И с непостижимым проворством, как будто привык так двигаться с пеле-
нок, он пополз вперед на четвереньках. Мало того, он еще все время вилял
по низинкам, где нас трудней было заметить. Иные из них были выжжены
дотла или, во всяком случае, опалены пожарами; нам в лицо (а лица-то бы-
ли у самой земли) взвивалась слепящая, удушливая пыль, тонкая, как дым.
Воду мы давно выпили, а когда бежишь на четвереньках, силы быстро исся-
кают, охватывает всепоглощающая усталость, тело ноет и руки подламывают-
ся под твоей тяжестью. Время от времени, где-нибудь за пышным вересковым
кустом, мы минуту-другую отлеживались, переводили дух и, чуть раздвинув
ветки, смотрели на драгун. Нас не обнаружили, во всяком случае, взвод -
а верней, помоему, полвзвода - ехал все в том же направлении, растянув-
шись мили на две, тщательно прочесывая вереск на своем пути. Я пробудил-
ся как раз вовремя; еще немного, и мы не могли бы проскочить стороной,
оставалось бы бежать прямо перед ними. Да и так нас грозила выдать ма-
лейшая случайность; то и дело, когда из вереска, хлопая крыльями, подни-
малась куропатка, мы замирали на месте, боясь вздохнуть.
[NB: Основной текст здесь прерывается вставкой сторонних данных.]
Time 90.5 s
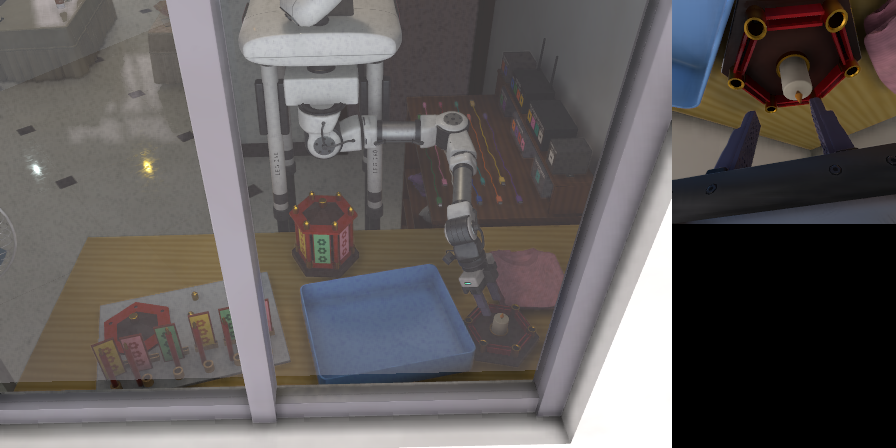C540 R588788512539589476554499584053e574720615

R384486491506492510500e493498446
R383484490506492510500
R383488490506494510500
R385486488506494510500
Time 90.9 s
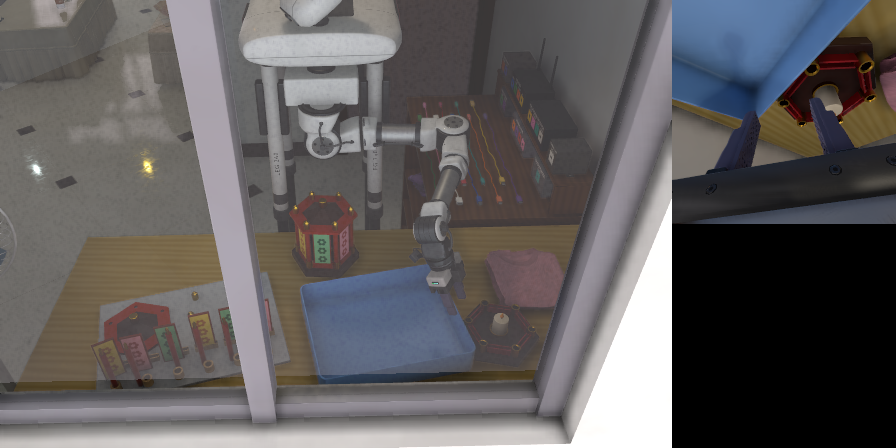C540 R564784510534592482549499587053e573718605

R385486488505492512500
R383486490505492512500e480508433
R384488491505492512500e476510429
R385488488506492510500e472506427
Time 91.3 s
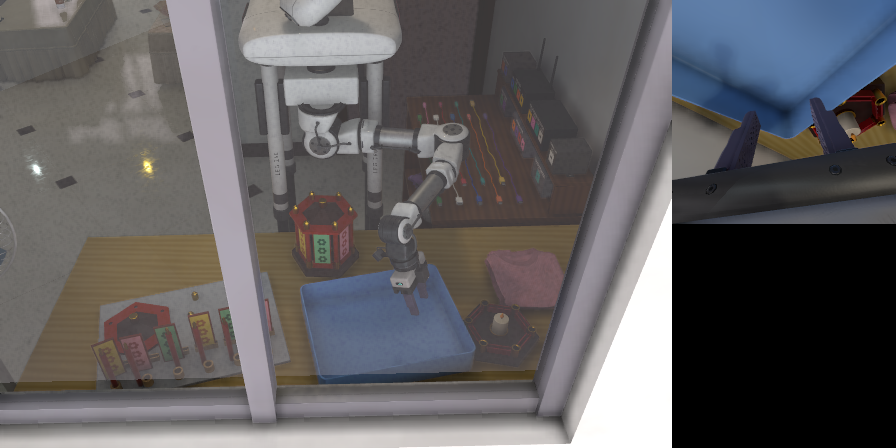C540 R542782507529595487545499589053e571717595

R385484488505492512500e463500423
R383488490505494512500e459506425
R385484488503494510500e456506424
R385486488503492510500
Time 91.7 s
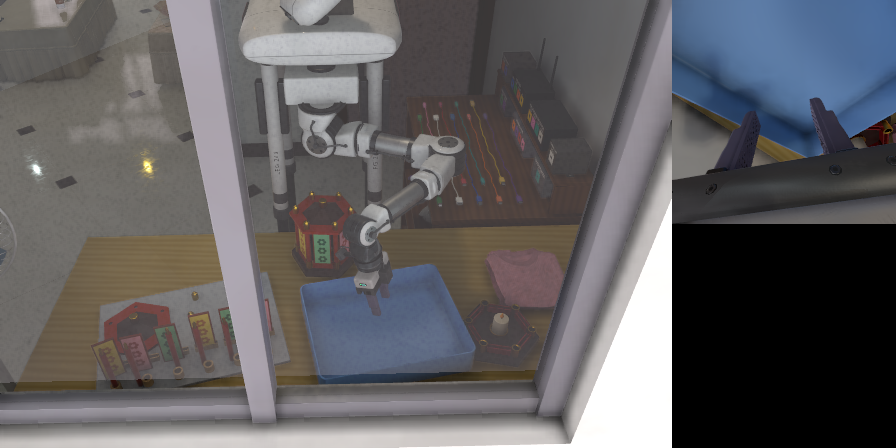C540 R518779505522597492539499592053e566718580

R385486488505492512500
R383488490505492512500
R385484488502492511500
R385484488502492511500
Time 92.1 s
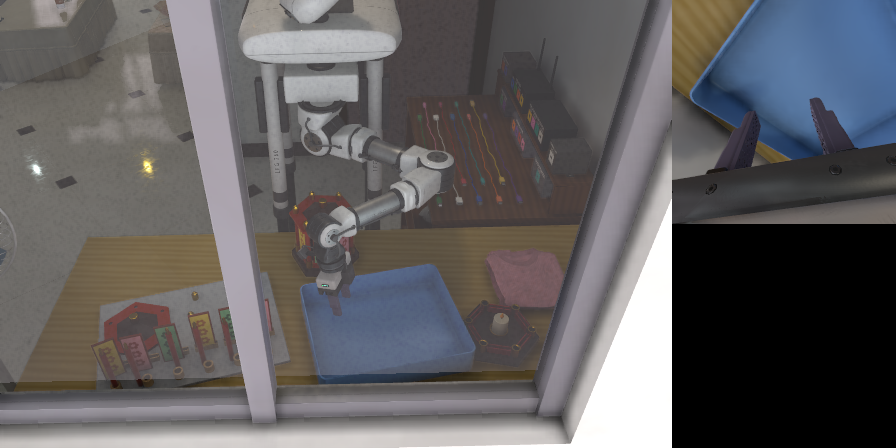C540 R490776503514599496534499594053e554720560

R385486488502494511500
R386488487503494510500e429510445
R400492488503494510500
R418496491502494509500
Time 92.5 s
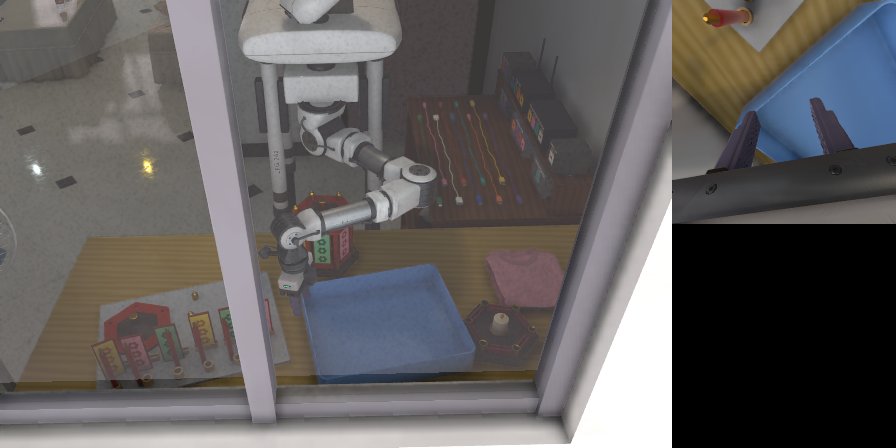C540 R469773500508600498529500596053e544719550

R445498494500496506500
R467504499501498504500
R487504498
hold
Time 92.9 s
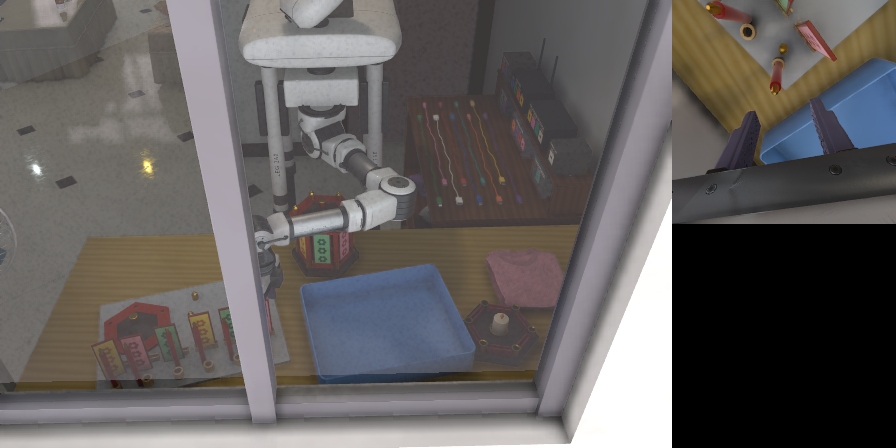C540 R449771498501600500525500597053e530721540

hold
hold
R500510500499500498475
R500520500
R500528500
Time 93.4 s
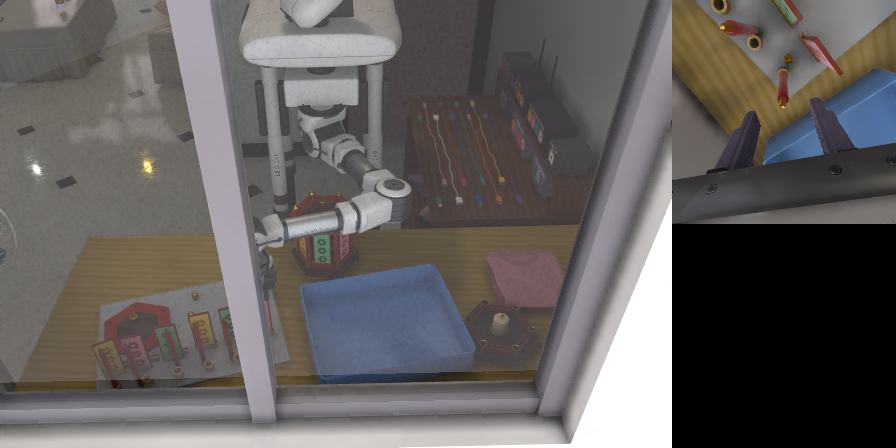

Боль и слабость во всем теле, тяжкие удары сердца, исцарапанные руки,
резь в глазах и в горле от едкой неоседающей пыли скоро сделались столь
непереносимы, что я бы с радостью сдался. В одном только страхе перед
Аланом черпал я подобие мужества, помогавшее идти вперед. Сам же он
(следует помнить, что он был связан в движениях плащом) вначале густо
покраснел, но мало-помалу сквозь краску пятнами проступила бледность;
дыхание с клекотом и свистом вырывалось из его груди; а голос, когда на
коротких остановках он мне нашептывал на ухо свои наблюдения, звучал,
как хрип загнанного зверя. Зато дух его не дрогнул, живости ничуть не
поубавилось, я невольно дивился выносливости этого человека.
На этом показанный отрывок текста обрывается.